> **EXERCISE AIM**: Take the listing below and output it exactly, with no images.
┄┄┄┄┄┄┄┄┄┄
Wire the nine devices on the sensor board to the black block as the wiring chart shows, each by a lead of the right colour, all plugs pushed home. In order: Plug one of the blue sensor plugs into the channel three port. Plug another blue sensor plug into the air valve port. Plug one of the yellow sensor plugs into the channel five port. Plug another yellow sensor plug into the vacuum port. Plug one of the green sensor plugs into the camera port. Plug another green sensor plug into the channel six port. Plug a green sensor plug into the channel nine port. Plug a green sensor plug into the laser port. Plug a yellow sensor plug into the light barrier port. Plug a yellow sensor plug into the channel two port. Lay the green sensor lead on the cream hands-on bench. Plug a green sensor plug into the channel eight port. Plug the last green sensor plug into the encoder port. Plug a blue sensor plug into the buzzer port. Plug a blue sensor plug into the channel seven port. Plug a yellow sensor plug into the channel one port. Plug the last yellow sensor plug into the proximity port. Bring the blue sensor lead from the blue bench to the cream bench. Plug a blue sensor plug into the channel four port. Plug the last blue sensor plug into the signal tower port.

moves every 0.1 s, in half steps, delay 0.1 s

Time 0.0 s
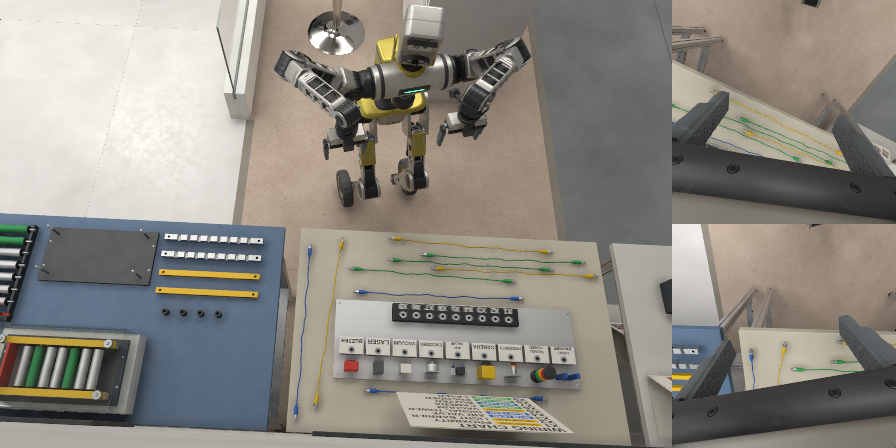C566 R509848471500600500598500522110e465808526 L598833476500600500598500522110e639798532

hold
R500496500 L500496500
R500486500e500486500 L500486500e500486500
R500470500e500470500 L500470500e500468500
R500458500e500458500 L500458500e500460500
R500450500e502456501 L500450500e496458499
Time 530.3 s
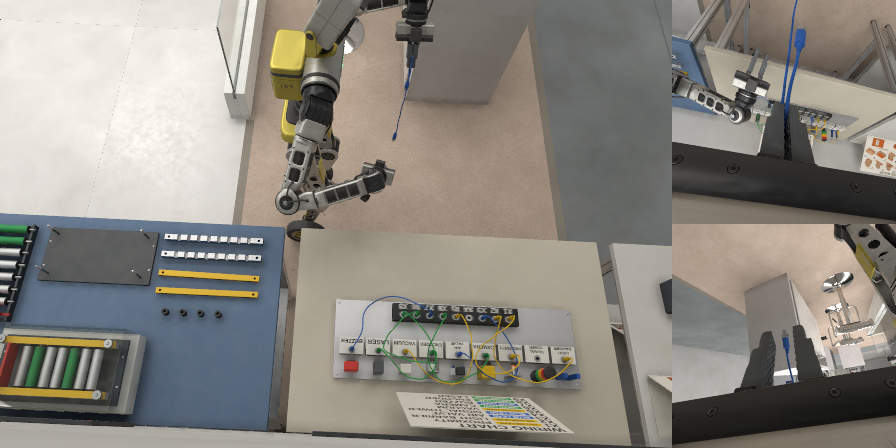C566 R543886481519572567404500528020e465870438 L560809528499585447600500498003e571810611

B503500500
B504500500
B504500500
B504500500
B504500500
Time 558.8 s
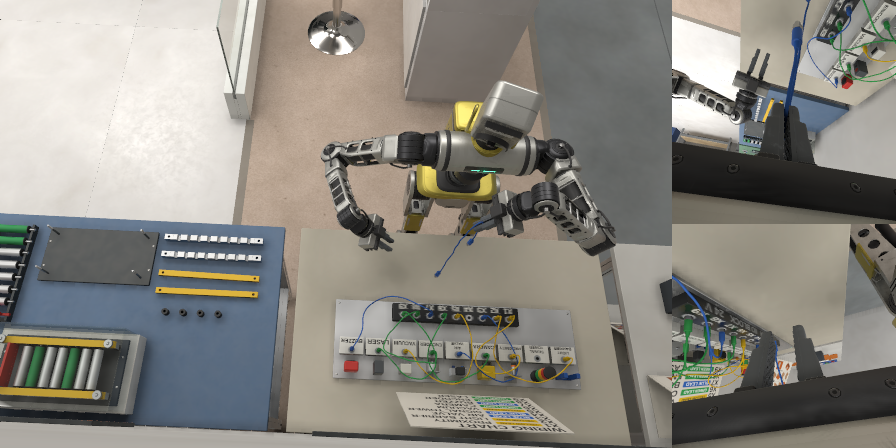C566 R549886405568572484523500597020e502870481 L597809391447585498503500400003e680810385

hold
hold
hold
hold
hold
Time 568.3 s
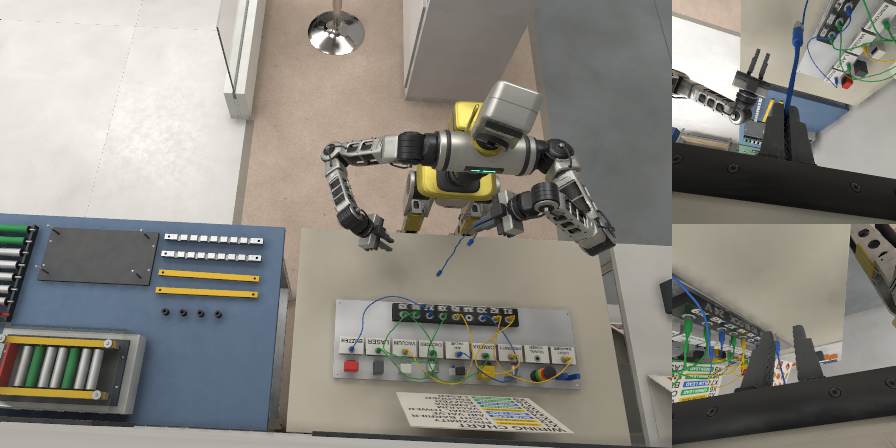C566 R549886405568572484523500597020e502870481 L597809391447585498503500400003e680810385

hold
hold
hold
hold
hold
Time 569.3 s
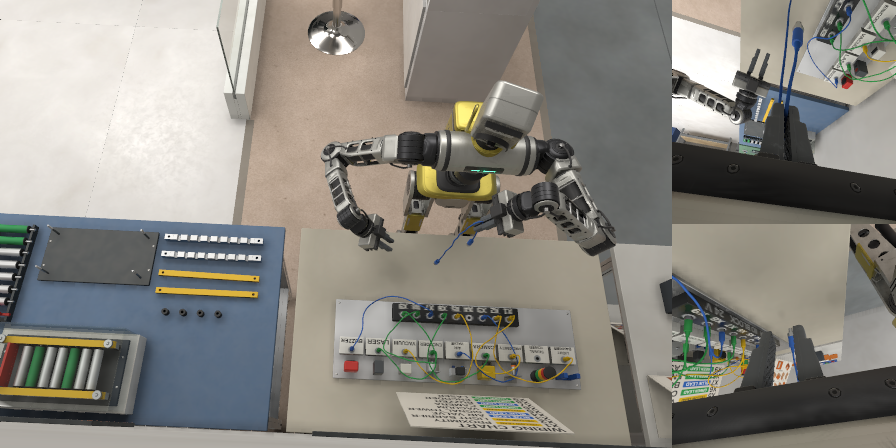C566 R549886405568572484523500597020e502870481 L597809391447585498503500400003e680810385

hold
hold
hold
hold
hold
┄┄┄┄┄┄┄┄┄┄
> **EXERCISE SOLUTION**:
Wire the nine devices on the sensor board to the black block as the wiring chart shows, each by a lead of the right colour, all plugs pushed home. In order: Plug one of the blue sensor plugs into the channel three port. Plug another blue sensor plug into the air valve port. Plug one of the yellow sensor plugs into the channel five port. Plug another yellow sensor plug into the vacuum port. Plug one of the green sensor plugs into the camera port. Plug another green sensor plug into the channel six port. Plug a green sensor plug into the channel nine port. Plug a green sensor plug into the laser port. Plug a yellow sensor plug into the light barrier port. Plug a yellow sensor plug into the channel two port. Lay the green sensor lead on the cream hands-on bench. Plug a green sensor plug into the channel eight port. Plug the last green sensor plug into the encoder port. Plug a blue sensor plug into the buzzer port. Plug a blue sensor plug into the channel seven port. Plug a yellow sensor plug into the channel one port. Plug the last yellow sensor plug into the proximity port. Bring the blue sensor lead from the blue bench to the cream bench. Plug a blue sensor plug into the channel four port. Plug the last blue sensor plug into the signal tower port.

moves every 0.1 s, in half steps, delay 0.1 s

Time 0.0 s
C566 R509848471500600500598500522110e465808526 L598833476500600500598500522110e639798532

hold
R500496500 L500496500
R500486500e500486500 L500486500e500486500
R500470500e500470500 L500470500e500468500
R500458500e500458500 L500458500e500460500
R500450500e502456501 L500450500e496458499
Time 530.3 s
C566 R543886481519572567404500528020e465870438 L560809528499585447600500498003e571810611

B503500500
B504500500
B504500500
B504500500
B504500500
Time 558.8 s
C566 R549886405568572484523500597020e502870481 L597809391447585498503500400003e680810385

hold
hold
hold
hold
hold
Time 568.3 s
C566 R549886405568572484523500597020e502870481 L597809391447585498503500400003e680810385

hold
hold
hold
hold
hold
Time 569.3 s
C566 R549886405568572484523500597020e502870481 L597809391447585498503500400003e680810385

hold
hold
hold
hold
hold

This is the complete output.